Like Feynman once discovered how different people have different processing architectures, just from the simple act of counting

https://www.youtube.com/watch?v=Cj4y0EUlU-Y

That is very interesting. I am like Fenyman in this regard: counting internally is verbal, while reading is visual. I can count, recite the ABCs, sing, etc., while reading, just so long as I have it sufficiently well memorized that I can do it mindlessly. (I can't read and also actively think about something else. The reading takes up all of my thought process.)

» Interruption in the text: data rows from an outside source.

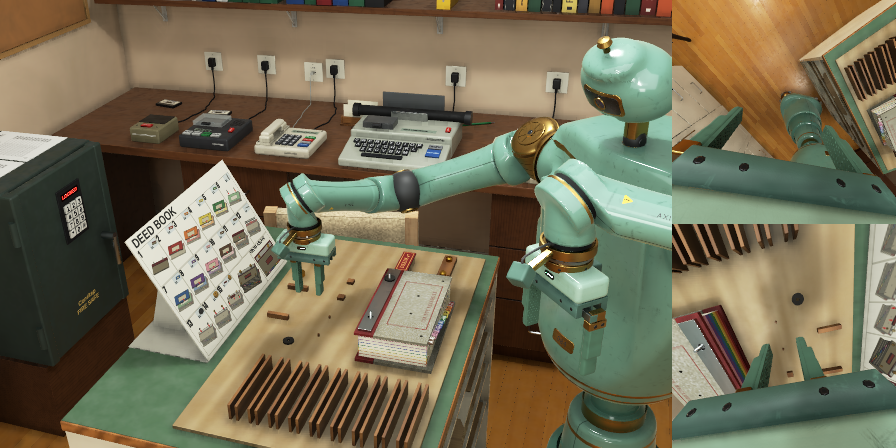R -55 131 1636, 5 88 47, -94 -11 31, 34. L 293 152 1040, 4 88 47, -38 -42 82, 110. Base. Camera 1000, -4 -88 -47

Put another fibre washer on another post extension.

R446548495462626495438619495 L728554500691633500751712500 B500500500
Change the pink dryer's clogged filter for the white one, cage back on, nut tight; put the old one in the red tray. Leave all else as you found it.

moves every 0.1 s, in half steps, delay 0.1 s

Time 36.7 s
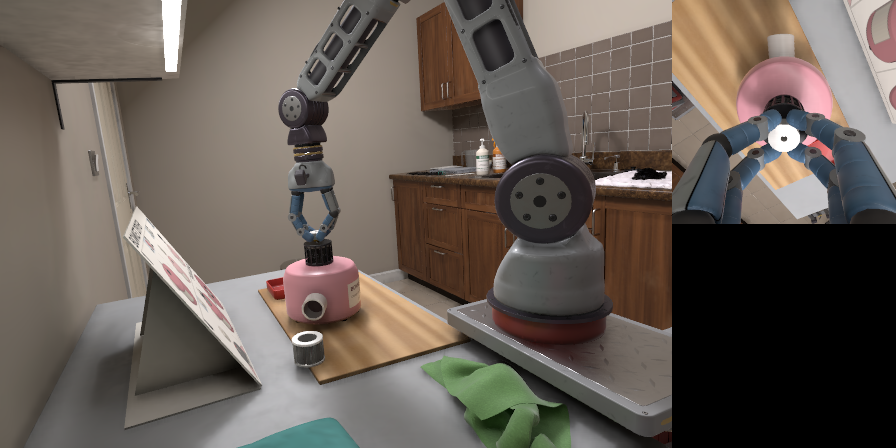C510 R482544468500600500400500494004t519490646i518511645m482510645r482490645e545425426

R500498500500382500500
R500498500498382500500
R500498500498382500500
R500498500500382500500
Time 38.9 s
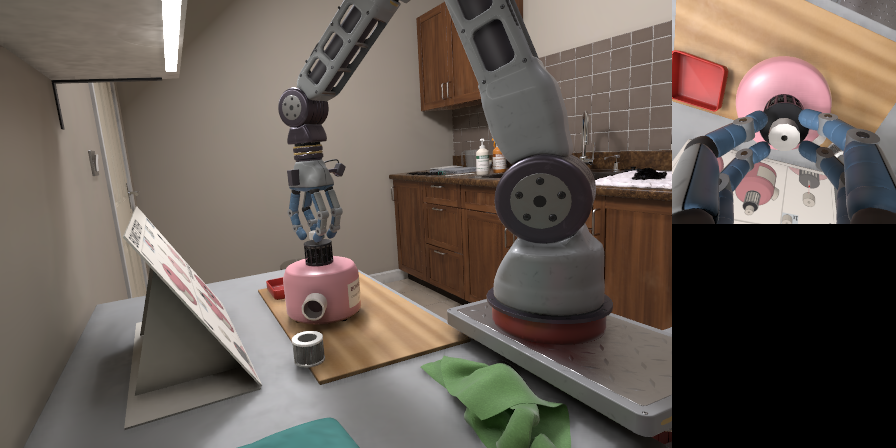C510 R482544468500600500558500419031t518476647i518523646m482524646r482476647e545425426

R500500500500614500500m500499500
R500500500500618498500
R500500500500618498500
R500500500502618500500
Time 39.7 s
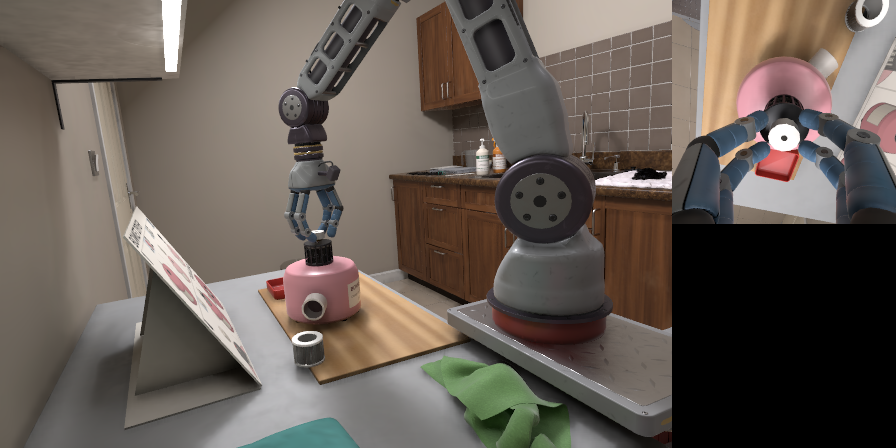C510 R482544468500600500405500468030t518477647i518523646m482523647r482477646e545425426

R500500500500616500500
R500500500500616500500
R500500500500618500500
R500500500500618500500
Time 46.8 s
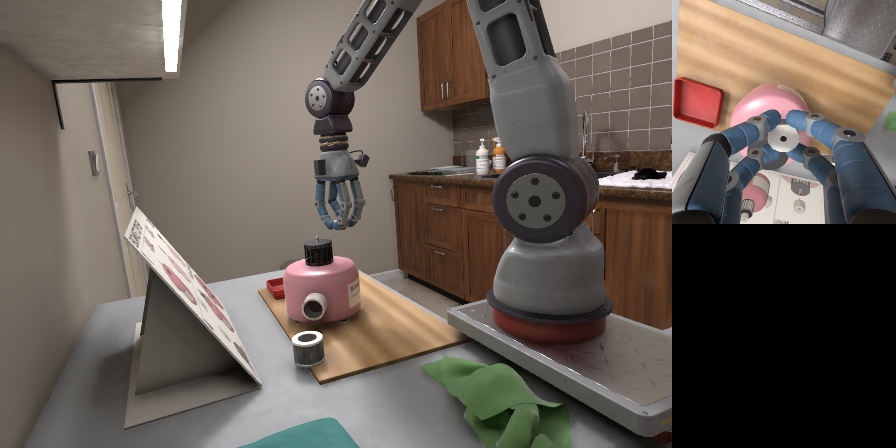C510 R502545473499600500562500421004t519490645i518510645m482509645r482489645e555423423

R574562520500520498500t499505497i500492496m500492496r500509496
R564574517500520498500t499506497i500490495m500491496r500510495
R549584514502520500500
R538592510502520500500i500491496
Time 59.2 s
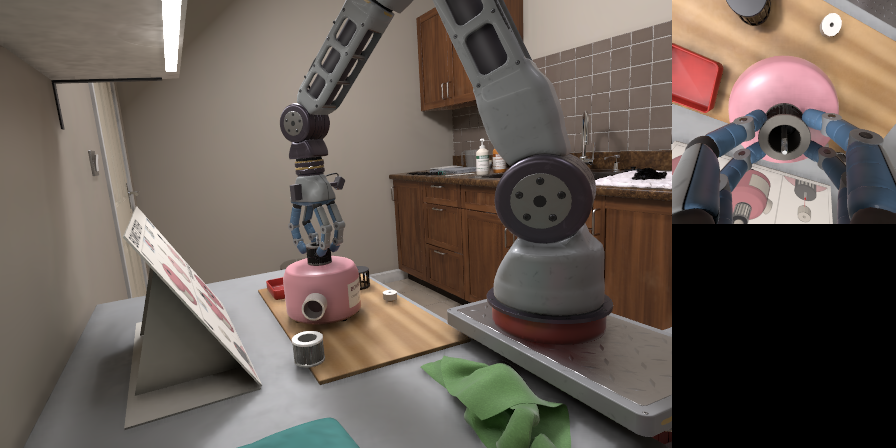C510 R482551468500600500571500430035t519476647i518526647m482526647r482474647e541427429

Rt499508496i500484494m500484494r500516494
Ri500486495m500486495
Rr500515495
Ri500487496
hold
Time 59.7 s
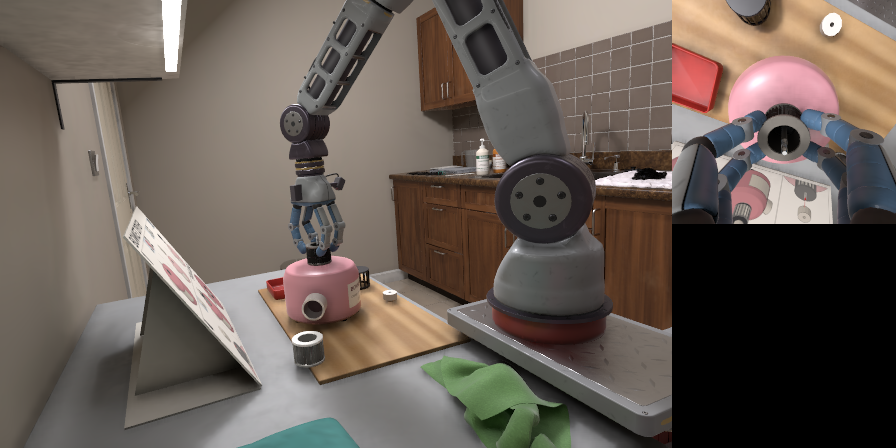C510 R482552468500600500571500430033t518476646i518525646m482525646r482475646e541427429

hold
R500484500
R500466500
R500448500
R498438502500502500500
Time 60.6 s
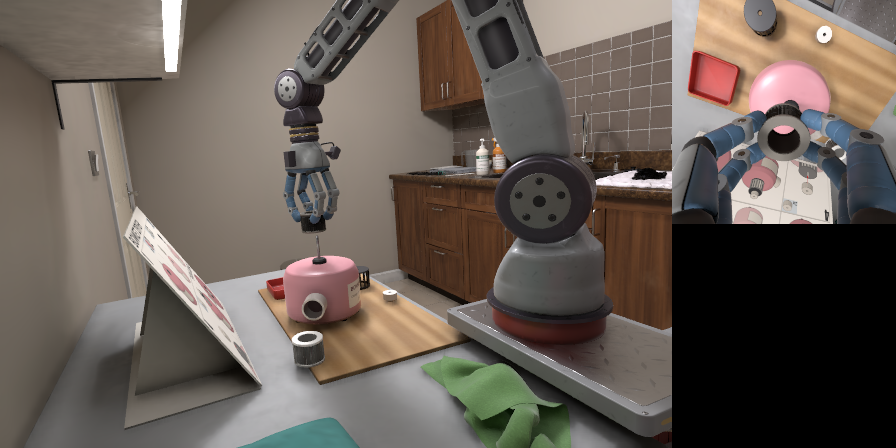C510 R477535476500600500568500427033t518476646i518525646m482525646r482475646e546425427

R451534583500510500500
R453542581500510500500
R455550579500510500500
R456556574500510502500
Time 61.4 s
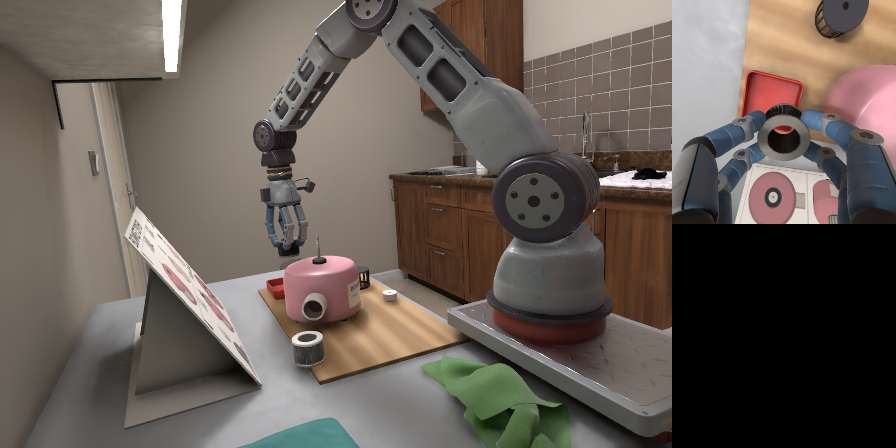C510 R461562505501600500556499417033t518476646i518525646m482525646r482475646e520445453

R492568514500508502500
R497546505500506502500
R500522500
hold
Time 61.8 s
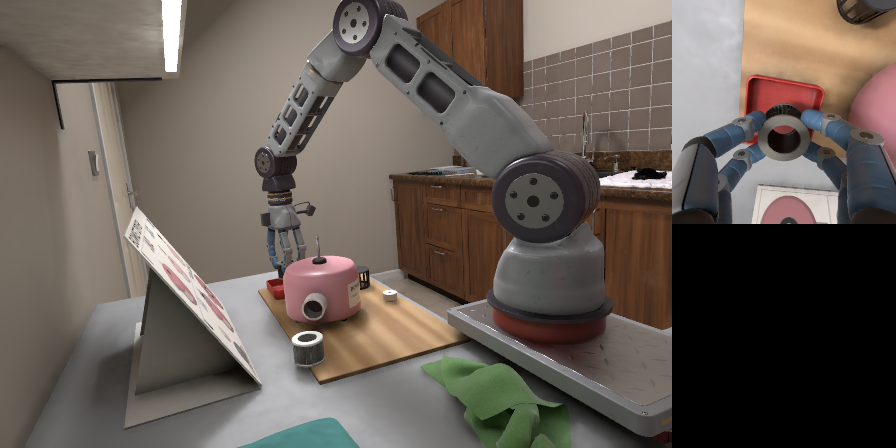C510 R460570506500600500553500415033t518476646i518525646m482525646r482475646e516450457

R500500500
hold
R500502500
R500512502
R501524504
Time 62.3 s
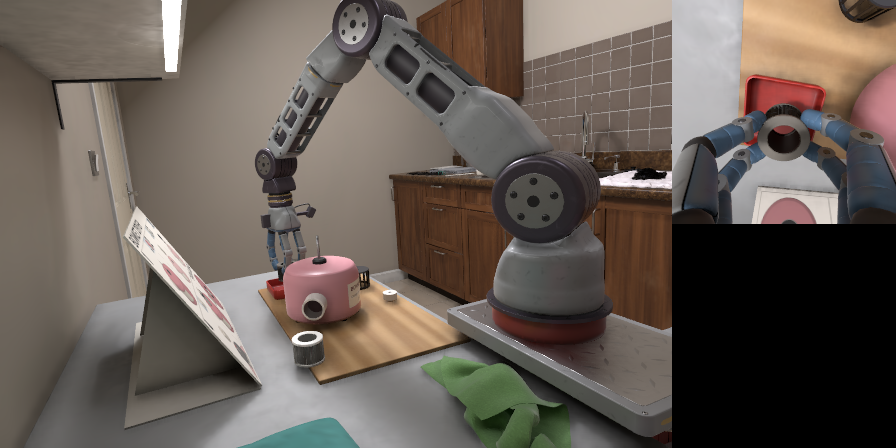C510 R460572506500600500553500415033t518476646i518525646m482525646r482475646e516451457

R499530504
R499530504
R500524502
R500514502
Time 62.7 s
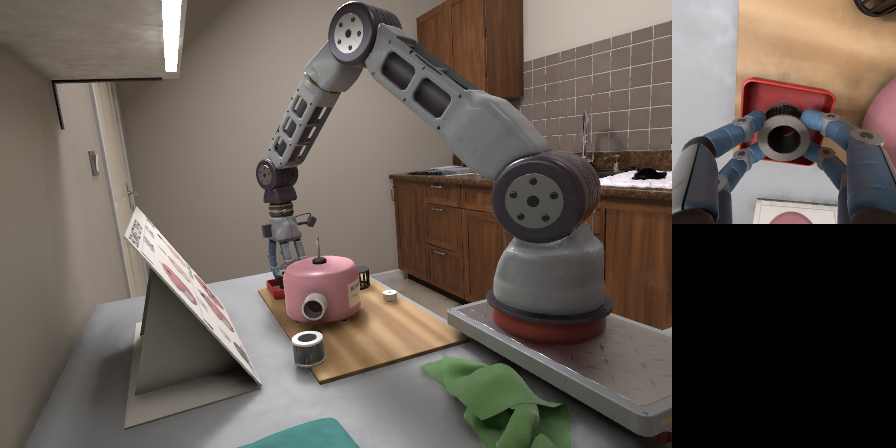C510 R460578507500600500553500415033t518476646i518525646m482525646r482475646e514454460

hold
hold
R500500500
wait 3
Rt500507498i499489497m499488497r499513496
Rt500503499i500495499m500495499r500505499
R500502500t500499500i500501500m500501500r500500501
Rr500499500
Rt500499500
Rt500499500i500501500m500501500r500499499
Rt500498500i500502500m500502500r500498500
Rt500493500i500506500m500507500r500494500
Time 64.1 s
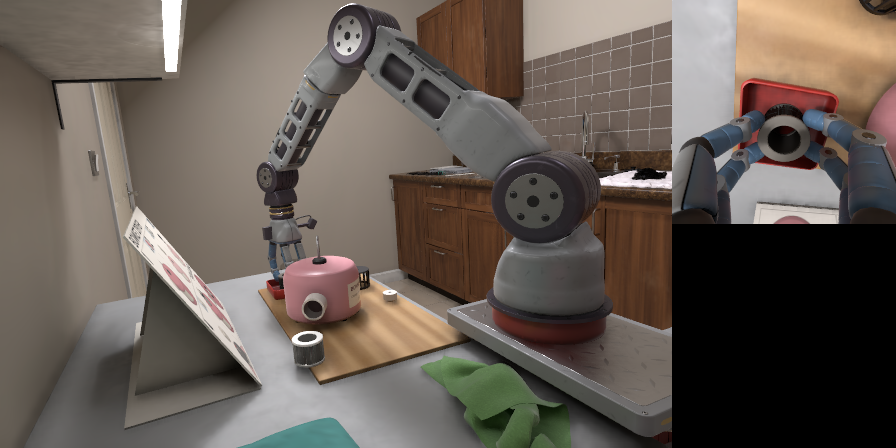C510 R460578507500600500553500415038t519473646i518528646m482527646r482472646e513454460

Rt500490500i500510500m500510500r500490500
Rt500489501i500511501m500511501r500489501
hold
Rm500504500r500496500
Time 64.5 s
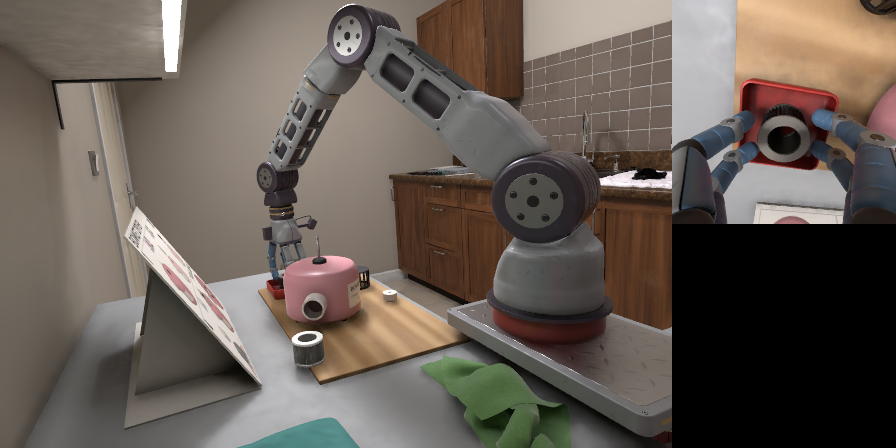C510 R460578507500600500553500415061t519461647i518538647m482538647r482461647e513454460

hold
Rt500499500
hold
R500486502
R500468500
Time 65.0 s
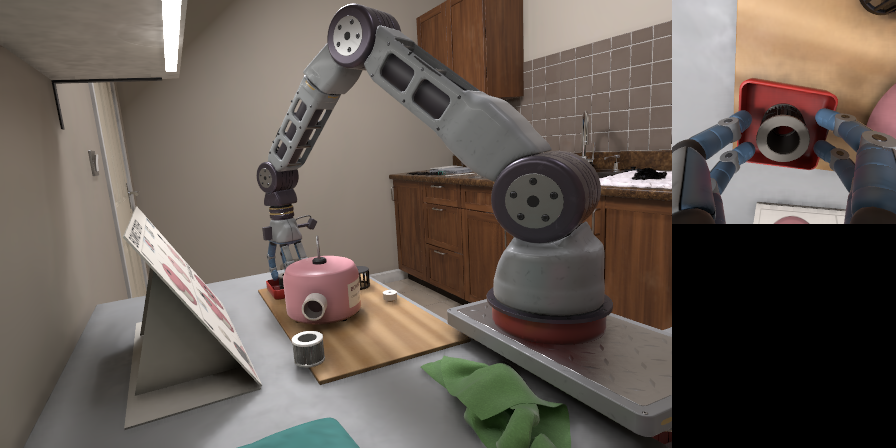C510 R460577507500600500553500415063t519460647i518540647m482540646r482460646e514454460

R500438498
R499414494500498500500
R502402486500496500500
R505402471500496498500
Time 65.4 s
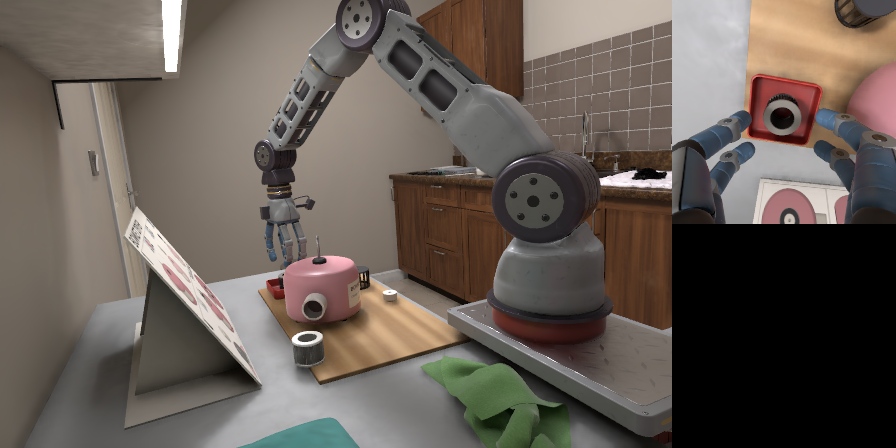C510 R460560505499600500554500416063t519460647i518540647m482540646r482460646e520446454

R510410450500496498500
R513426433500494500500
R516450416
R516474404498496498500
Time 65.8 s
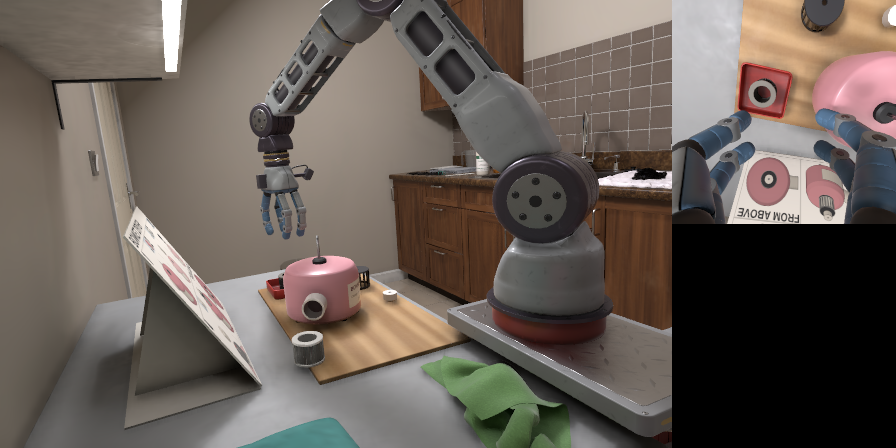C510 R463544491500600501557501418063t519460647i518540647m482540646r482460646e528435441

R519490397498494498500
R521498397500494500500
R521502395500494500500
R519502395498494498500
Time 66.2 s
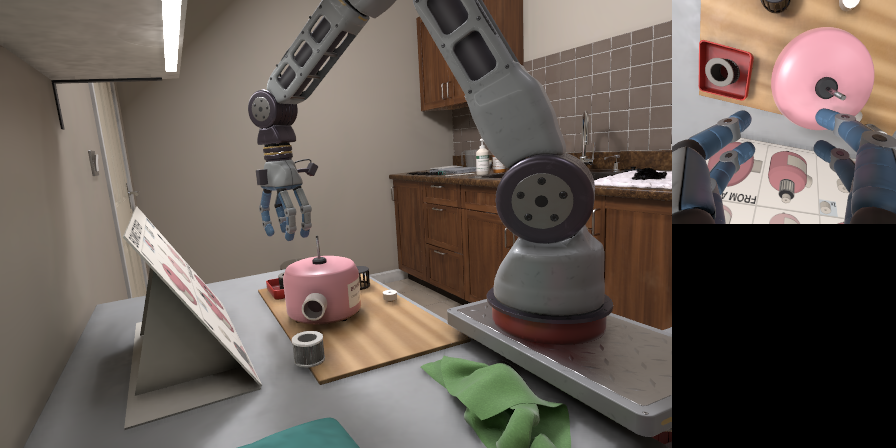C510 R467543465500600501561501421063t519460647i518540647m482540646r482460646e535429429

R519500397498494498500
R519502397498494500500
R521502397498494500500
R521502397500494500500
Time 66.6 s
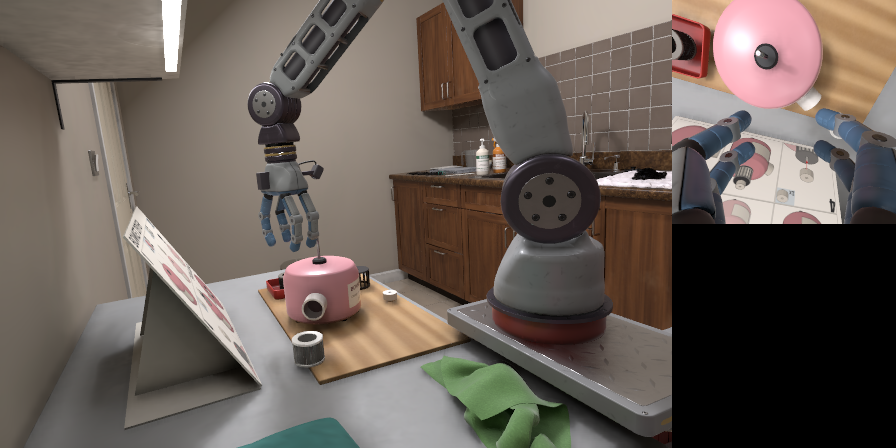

I would be curious to know if Fenyman experienced an internal monologue while he was thinking. I do not (my internal verbalizing is basically limited to recalling information that I've memorized rote), and I've often wondered if this is why I am adept at reading without verbalizing.

I guess we're both "unusual" then.
most podcasts suck because they are full of ads and filler.
If the material isn't important to me, then maybe casual listening will work. But if I need to follow closely and understand, then audio is terrible. If I miss a word or mis-parse a sentence, I can't rescan.

I would much rather read than listen.

I find when trying to listen and focus that the back and forward (mostly back) buttons are indispensible and that having them set to a custom length for my attention span and typical concentration loss helps immensely.
From my experience with "multitaskers," it isn't possible with listening either.